How one comes to qualify a gene as morphogenic? Fleury didn’t included this information in his paper, neither in the text or the glossary despite his interest on morphogenesis. I’ve chosen to illustrate the concept using bicoid as it’s one of the examples used by the author.
What is it observed in embryos lacking maternal bicoid mRNA? Well, no head, two asses ; poor embryo, looks like some people I know, who seem to ass-stink when they speak.
Bicoid is a gene that is essential for normal axis formation in the fly, Drosophila. It is this gene product that basically tells the fly embryo which end is the front end—the cartoon to the right illustrates what mutant larvae look like. The top picture is a normal, or wild type, Drosophila larva. Students of the fly will recognize that this animal is facing to the left by the presence of the dark mouthparts; fly experts will be familiar with the stippling in the figure, which illustrates characteristic locations of bristles on the animal’s cuticle.
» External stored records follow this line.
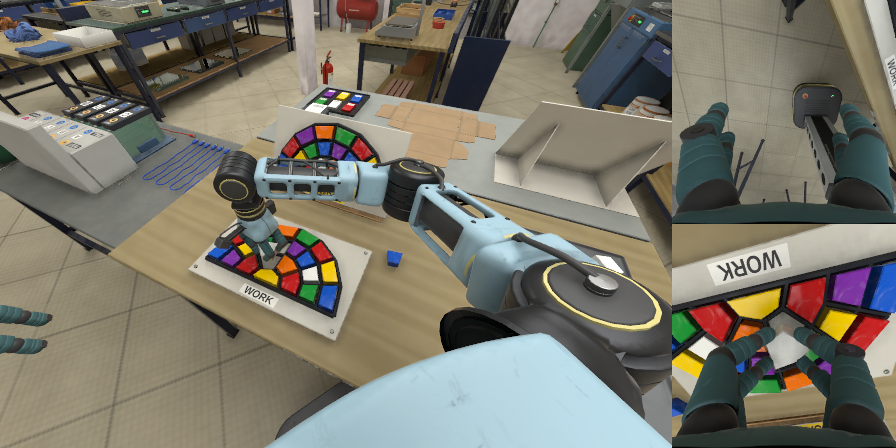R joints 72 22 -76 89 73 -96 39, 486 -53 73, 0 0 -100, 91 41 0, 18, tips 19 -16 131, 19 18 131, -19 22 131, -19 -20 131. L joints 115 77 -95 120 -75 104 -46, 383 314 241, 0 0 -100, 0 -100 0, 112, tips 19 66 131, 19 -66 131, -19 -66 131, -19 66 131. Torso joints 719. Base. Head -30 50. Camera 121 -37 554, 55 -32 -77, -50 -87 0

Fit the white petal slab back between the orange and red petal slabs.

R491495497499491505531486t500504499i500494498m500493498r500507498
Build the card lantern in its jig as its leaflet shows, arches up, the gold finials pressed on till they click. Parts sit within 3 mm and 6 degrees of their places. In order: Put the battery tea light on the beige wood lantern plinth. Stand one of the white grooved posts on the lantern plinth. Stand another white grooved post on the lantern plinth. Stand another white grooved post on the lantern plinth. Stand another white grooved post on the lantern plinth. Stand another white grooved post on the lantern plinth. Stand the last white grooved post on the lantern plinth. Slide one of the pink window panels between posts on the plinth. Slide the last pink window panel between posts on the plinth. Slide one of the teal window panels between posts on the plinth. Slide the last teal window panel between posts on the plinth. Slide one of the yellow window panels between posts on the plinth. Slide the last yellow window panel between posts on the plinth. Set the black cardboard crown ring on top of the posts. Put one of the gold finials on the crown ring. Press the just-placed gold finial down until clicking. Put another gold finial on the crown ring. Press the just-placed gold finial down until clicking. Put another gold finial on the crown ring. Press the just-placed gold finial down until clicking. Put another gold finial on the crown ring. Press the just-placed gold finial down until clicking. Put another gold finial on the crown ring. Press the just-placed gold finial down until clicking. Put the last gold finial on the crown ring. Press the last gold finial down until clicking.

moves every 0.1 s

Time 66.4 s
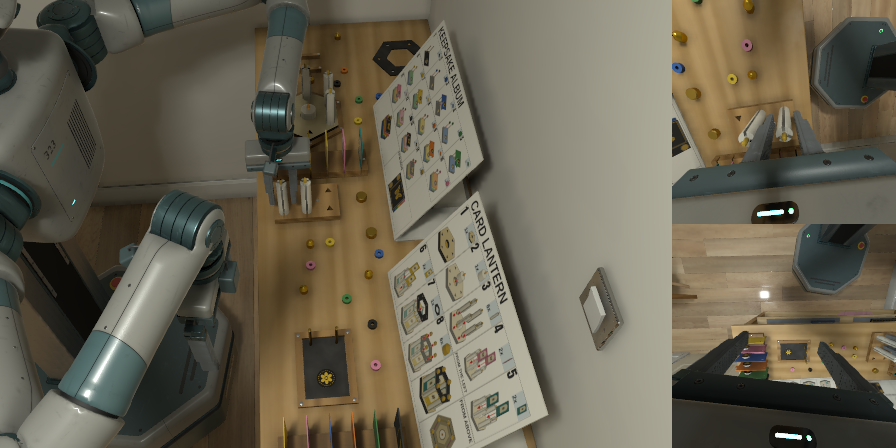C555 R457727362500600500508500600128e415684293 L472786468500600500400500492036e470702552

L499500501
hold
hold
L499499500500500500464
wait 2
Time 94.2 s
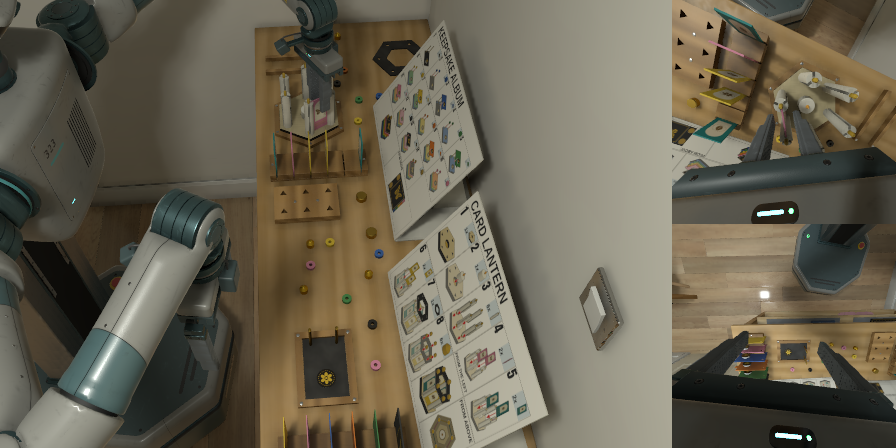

The picture below it is of an animal that lacks the bicoid gene product. It has no mouthparts, no head end at all; looking at the pattern of bristles, one can also see that the front end has the bristles found on the back end. (Yes, South Park fans, geneticists have created flies with two asses.)
The tricky part here is that that fly expressing the bicoid mutant phenotype may not carry the mutant gene. It could be genetically normal. What we know, though, from looking at it is that the poor two-assed fly’s mother was a mutant. We know that because Drosophila embryos do not synthesize the bicoid gene product at all, not even the wildtype flies, and they all inherit it directly from Mom. The only way they could be lacking it is if their mother failed to pack it into the egg.
You don’t need more information to qualify bicoid as a morphogen, in its absence the embryo fails to develop the head structures. How this happens is another story, a quite interesting one, but not relevant.
But you can get more information for the fun of it. What happens when you use bicoid from a wild type embryo to complement a bicoid– embryo?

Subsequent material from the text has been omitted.